Expression of stem cell markers K15 and Lrig1. Immunofluorescence staining of wild type (WT), K15ΔNβ-cateninER (K15) and ∆K5ΔNβ-cateninER (ΔK5) transgenic skin following 21 days of 4OHT treatment. (A–C) Tail skin whole mounts labeled for K15 (red) and K14 (green) with DAPI nuclear counterstain (blue). Brackets indicate position of bulge in existing follicles. (D–F) Back skin sections labeled with anti-Lrig1 (red) with DAPI nuclear counterstain (blue). Scale bar: 50 µm.

Fig. 10

Effects of combined activation of β-catenin and vitamin D receptor.

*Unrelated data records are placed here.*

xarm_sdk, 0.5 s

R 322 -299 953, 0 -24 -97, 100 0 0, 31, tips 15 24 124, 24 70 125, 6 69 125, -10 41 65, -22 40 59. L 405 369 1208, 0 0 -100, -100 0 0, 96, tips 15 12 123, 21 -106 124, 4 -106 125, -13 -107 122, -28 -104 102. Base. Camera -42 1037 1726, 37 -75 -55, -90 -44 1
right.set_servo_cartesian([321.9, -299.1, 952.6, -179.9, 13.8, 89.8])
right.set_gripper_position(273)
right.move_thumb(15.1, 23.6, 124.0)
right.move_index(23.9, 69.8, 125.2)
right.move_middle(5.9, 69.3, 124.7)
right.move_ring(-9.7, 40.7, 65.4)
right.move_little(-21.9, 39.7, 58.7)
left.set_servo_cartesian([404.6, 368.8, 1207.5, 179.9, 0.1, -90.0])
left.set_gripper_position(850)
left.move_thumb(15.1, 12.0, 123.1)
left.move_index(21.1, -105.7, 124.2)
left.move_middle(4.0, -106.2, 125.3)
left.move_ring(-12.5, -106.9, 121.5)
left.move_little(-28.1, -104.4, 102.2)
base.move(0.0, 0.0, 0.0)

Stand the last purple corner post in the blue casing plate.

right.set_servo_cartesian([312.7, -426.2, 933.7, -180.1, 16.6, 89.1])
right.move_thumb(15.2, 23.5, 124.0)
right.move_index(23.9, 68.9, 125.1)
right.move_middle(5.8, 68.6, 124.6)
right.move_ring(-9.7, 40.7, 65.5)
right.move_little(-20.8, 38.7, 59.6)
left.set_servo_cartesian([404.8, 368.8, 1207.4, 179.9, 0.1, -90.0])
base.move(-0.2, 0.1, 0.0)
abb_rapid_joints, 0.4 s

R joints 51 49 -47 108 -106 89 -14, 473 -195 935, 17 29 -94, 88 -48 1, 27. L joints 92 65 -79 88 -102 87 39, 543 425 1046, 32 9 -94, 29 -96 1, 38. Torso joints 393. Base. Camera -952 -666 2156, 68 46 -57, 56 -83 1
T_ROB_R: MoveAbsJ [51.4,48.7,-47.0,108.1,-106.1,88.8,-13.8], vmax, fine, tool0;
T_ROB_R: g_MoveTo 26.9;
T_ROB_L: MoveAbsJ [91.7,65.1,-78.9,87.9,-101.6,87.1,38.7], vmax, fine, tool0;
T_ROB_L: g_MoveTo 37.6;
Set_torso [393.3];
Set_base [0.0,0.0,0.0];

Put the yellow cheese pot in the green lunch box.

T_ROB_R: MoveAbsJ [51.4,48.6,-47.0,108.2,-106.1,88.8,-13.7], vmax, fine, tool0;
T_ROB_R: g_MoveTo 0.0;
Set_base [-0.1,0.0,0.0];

Back skin of ∆K5ΔNβ-cateninER transgenic mice was treated with (A) 4OHT alone, (B) 1,25-dihydroxyvitamin D3 analogue alone (Vit D) or (C–L) 4OHT and 1,25-dihydroxyvitamin D3 analogue for 14 days. (A–C) H&E stained sections. (D) Ki67 immunohistochemical staining. (E, F) Histochemical detection of alkaline phosphatase activity (red). (G–L) Immunofluorescence staining of (G–I) CDP (red), (J) (α8 integrin (red), (K) K31 (red), (L) S100A3 (red) and keratin 14 (green), with DAPI nuclear counterstain (blue). Scale bars: 50 µm.